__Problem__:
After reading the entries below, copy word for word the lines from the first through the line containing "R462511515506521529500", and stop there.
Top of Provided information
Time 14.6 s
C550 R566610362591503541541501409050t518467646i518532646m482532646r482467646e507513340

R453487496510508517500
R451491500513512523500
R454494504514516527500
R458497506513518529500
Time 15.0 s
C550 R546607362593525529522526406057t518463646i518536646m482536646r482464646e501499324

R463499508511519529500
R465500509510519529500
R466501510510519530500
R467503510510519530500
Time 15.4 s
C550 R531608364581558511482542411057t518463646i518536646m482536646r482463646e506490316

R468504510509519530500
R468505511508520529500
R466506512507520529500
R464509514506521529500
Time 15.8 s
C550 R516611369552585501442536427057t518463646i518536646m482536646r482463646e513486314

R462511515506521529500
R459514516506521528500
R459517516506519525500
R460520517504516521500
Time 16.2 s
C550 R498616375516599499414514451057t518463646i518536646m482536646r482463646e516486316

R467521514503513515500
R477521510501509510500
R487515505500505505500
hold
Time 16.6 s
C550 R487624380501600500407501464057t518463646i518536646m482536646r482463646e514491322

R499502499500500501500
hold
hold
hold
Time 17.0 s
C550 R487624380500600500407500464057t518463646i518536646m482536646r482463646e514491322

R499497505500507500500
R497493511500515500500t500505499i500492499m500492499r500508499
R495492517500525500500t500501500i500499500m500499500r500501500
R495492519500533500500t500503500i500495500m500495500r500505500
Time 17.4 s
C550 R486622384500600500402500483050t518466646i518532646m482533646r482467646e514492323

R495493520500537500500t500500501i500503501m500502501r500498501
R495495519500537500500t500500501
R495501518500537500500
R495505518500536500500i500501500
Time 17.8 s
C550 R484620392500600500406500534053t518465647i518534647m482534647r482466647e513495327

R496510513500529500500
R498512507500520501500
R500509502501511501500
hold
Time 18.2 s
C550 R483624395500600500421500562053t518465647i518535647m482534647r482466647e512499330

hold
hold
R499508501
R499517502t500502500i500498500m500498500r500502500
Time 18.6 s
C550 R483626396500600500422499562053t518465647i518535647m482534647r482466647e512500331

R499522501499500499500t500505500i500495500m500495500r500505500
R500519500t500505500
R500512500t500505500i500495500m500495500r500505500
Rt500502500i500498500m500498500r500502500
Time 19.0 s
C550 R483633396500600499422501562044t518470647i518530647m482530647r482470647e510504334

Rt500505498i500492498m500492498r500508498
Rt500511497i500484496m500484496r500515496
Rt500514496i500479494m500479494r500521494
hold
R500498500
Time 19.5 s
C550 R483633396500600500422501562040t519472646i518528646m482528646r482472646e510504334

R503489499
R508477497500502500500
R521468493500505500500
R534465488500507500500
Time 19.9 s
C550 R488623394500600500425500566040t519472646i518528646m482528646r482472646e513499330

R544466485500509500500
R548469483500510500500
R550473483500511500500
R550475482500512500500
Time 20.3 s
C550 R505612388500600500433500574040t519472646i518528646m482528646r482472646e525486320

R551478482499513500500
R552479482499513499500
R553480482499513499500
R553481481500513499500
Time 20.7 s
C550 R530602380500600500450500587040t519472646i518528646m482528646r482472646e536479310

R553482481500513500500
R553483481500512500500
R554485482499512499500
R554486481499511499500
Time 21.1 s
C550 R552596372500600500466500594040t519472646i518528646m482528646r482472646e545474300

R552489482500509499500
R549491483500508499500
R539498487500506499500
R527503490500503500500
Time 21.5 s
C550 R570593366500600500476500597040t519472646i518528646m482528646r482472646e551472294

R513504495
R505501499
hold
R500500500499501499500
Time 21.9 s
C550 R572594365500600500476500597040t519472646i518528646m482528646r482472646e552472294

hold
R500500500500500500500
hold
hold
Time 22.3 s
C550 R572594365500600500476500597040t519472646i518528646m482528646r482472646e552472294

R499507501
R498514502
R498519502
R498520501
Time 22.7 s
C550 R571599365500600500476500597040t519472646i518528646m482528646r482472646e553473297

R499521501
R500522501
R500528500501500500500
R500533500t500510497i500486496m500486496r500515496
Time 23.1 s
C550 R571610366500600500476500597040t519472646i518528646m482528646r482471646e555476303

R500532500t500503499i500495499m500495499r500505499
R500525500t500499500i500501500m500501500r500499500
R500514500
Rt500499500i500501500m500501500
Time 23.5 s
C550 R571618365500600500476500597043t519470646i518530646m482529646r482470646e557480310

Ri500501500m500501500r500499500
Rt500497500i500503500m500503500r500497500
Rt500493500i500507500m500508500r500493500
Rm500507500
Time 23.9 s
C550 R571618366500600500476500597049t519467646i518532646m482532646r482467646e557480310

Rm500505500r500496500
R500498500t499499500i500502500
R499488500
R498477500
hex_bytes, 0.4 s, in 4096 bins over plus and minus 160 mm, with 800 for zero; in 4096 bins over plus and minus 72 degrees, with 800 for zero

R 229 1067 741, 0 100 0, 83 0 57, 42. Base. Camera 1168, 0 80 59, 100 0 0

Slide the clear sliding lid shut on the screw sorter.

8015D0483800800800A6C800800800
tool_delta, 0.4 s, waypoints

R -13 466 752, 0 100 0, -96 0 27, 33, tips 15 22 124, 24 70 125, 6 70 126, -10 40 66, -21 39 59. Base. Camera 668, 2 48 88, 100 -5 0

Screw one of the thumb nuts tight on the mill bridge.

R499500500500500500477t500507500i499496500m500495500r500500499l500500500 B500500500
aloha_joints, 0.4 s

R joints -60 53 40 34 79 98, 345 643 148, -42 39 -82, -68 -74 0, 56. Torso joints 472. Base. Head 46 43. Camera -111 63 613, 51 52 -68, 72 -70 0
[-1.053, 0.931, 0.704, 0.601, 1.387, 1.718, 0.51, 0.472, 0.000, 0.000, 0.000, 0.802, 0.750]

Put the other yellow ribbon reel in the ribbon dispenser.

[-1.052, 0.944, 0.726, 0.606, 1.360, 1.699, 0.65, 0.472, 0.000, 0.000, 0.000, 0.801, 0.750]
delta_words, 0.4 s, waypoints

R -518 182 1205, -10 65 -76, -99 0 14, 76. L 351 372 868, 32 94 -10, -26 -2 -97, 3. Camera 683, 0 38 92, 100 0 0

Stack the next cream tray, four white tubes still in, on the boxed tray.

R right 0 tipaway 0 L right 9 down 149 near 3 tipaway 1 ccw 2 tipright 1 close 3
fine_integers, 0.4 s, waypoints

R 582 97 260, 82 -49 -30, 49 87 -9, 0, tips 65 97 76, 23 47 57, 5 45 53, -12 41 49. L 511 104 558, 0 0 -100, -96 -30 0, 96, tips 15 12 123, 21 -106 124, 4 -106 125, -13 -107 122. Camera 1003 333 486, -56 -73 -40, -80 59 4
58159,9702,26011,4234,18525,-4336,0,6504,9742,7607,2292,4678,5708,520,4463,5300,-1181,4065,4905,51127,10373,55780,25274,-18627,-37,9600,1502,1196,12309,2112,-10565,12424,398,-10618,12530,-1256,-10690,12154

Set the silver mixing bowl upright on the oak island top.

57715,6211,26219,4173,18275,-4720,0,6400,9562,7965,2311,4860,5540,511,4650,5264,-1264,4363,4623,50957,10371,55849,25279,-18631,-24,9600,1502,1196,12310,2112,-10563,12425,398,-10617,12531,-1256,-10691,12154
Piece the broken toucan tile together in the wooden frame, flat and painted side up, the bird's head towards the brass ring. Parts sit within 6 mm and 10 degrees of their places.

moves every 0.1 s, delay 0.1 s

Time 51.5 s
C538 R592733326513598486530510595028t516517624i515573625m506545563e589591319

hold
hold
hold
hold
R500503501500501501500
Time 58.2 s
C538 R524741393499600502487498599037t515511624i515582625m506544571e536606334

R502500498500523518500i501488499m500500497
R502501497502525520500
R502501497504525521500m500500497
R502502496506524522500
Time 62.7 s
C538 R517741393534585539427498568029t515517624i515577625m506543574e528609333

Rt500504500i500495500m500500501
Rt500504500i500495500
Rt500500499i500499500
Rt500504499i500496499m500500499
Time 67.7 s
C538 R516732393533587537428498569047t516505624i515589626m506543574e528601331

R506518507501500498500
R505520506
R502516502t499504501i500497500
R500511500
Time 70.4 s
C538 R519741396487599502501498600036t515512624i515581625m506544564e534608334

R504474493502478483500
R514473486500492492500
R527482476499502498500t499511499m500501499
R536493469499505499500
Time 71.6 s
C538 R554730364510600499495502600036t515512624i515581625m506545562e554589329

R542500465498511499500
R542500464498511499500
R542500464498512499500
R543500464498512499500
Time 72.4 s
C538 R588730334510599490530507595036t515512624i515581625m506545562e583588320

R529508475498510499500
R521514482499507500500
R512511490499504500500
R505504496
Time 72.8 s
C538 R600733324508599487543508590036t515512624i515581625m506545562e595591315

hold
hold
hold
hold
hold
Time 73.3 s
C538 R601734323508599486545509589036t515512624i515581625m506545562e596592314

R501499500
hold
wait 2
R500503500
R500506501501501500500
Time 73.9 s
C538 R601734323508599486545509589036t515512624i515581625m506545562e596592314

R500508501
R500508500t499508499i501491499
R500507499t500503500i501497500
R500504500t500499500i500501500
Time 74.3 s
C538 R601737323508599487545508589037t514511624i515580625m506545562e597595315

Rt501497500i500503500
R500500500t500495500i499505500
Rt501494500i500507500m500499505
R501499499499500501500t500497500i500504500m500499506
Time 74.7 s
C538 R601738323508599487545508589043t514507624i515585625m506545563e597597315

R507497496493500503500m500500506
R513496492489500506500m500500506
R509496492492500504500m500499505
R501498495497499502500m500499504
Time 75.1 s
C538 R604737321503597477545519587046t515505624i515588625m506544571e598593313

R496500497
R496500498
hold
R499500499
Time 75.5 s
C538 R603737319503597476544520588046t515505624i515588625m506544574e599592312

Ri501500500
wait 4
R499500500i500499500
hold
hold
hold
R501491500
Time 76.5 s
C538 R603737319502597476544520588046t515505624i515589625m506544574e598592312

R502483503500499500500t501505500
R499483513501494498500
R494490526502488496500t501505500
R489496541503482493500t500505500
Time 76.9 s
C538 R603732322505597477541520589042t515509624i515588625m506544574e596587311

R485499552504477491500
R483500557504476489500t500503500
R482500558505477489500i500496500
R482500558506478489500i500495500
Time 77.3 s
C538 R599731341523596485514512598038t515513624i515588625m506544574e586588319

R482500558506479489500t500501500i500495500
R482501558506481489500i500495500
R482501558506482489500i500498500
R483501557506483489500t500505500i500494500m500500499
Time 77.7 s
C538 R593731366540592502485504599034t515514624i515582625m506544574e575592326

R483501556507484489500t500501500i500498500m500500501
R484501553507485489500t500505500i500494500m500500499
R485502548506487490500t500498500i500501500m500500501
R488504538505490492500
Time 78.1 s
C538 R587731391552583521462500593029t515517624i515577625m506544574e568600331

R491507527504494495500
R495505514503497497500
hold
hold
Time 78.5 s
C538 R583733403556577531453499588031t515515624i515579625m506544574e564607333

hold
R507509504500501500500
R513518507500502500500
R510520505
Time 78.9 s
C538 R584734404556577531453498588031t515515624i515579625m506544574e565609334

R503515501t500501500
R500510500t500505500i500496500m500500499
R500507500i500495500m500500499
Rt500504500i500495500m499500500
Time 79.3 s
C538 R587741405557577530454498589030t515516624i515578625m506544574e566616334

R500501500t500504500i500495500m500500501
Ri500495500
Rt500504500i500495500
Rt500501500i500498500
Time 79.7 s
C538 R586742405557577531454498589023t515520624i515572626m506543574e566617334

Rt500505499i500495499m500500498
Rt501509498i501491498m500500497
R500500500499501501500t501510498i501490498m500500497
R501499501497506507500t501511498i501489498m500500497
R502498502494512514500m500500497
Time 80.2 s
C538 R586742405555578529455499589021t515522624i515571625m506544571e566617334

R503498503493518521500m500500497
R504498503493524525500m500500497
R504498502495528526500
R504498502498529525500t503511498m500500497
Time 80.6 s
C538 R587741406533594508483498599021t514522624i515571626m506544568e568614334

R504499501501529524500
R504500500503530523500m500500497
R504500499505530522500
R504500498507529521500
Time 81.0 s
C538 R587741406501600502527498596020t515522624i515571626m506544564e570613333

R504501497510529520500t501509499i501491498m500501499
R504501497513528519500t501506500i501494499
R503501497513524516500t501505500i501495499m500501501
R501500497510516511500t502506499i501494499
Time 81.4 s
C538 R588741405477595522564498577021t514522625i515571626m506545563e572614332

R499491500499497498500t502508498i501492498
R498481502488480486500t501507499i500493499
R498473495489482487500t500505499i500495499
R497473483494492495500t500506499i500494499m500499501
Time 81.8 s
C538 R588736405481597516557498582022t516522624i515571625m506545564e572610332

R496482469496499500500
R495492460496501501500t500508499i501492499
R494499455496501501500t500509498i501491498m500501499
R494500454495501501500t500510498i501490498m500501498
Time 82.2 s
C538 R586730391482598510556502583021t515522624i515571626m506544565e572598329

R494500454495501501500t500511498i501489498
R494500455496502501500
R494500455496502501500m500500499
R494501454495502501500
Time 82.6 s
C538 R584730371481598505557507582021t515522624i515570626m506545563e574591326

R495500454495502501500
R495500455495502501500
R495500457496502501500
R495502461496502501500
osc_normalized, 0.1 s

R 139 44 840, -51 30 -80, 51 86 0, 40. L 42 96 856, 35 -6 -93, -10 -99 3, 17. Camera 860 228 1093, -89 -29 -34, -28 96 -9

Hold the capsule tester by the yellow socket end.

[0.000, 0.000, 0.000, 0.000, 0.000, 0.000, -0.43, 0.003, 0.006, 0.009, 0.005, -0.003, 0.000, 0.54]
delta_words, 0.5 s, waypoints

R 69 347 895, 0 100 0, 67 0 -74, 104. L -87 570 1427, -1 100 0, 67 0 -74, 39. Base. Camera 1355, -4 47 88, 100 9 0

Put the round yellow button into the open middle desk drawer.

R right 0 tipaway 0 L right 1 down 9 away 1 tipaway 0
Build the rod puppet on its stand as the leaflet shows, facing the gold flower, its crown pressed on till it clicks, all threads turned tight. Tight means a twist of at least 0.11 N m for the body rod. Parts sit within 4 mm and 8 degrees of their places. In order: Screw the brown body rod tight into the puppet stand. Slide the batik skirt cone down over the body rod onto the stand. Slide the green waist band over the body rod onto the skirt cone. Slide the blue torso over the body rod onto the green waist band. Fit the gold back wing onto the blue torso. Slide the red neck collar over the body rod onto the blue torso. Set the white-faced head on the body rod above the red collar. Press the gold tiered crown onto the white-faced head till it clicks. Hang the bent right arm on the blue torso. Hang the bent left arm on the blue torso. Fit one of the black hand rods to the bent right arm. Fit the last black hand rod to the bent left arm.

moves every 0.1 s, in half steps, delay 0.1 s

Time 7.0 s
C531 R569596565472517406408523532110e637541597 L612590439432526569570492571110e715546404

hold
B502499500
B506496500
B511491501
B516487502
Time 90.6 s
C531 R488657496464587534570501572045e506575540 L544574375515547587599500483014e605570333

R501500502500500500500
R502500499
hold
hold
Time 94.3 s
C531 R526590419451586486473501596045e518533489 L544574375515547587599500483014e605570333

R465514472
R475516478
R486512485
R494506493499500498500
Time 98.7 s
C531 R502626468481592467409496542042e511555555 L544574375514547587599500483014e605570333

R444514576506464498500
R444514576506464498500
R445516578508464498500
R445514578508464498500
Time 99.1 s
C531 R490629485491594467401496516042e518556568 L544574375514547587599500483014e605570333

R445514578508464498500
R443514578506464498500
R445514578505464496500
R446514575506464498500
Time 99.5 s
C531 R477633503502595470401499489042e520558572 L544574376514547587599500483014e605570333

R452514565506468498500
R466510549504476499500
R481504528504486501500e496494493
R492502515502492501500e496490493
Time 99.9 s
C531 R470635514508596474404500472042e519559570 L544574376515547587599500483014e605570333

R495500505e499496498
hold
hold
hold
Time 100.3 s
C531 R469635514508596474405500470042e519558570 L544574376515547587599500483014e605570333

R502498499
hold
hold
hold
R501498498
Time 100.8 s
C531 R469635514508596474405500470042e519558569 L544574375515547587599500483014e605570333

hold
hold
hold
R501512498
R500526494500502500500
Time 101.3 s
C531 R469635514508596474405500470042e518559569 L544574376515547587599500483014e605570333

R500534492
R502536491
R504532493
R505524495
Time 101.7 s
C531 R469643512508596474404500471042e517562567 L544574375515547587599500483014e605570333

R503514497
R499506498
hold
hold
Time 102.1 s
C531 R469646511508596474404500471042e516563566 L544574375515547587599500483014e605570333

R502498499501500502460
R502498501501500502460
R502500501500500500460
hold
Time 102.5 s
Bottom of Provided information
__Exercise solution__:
Time 14.6 s
C550 R566610362591503541541501409050t518467646i518532646m482532646r482467646e507513340

R453487496510508517500
R451491500513512523500
R454494504514516527500
R458497506513518529500
Time 15.0 s
C550 R546607362593525529522526406057t518463646i518536646m482536646r482464646e501499324

R463499508511519529500
R465500509510519529500
R466501510510519530500
R467503510510519530500
Time 15.4 s
C550 R531608364581558511482542411057t518463646i518536646m482536646r482463646e506490316

R468504510509519530500
R468505511508520529500
R466506512507520529500
R464509514506521529500
Time 15.8 s
C550 R516611369552585501442536427057t518463646i518536646m482536646r482463646e513486314

R462511515506521529500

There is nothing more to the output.